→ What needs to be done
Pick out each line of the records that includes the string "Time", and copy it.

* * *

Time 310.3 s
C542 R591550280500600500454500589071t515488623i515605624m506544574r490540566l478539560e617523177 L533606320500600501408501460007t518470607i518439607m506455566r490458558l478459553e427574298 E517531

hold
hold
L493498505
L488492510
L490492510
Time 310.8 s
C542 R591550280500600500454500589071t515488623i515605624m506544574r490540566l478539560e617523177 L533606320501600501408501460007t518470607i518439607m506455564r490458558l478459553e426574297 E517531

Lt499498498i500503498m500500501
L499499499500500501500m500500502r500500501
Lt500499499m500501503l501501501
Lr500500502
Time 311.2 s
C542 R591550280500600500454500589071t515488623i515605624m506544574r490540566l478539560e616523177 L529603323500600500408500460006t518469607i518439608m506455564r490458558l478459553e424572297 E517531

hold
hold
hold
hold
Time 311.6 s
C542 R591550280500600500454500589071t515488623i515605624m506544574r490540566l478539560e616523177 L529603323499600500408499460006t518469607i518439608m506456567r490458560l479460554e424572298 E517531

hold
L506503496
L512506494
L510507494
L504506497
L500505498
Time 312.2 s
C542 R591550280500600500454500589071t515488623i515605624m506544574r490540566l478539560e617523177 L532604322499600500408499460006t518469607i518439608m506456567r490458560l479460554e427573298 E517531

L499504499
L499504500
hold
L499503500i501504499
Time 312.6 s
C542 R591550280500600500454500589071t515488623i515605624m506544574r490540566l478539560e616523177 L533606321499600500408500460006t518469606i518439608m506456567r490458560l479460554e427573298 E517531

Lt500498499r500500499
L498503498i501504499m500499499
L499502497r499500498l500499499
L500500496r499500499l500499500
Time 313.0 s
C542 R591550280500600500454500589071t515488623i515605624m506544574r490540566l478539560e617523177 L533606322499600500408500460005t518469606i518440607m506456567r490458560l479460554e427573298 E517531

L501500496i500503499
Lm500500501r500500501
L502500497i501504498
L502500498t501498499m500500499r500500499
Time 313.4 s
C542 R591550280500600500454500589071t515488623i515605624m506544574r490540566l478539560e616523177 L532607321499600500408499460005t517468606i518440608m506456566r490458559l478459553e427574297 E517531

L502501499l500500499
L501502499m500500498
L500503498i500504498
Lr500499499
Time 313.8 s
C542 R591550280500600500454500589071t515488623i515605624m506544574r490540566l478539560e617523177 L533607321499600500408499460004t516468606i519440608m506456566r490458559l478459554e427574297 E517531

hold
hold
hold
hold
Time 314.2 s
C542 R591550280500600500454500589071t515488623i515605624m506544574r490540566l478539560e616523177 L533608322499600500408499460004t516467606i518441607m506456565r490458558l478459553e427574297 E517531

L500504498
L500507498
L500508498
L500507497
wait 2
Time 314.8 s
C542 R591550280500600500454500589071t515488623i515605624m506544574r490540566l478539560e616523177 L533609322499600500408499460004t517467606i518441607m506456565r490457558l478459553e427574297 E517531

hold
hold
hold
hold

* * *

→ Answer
Time 310.3 s
Time 310.8 s
Time 311.2 s
Time 311.6 s
Time 312.2 s
Time 312.6 s
Time 313.0 s
Time 313.4 s
Time 313.8 s
Time 314.2 s
Time 314.8 s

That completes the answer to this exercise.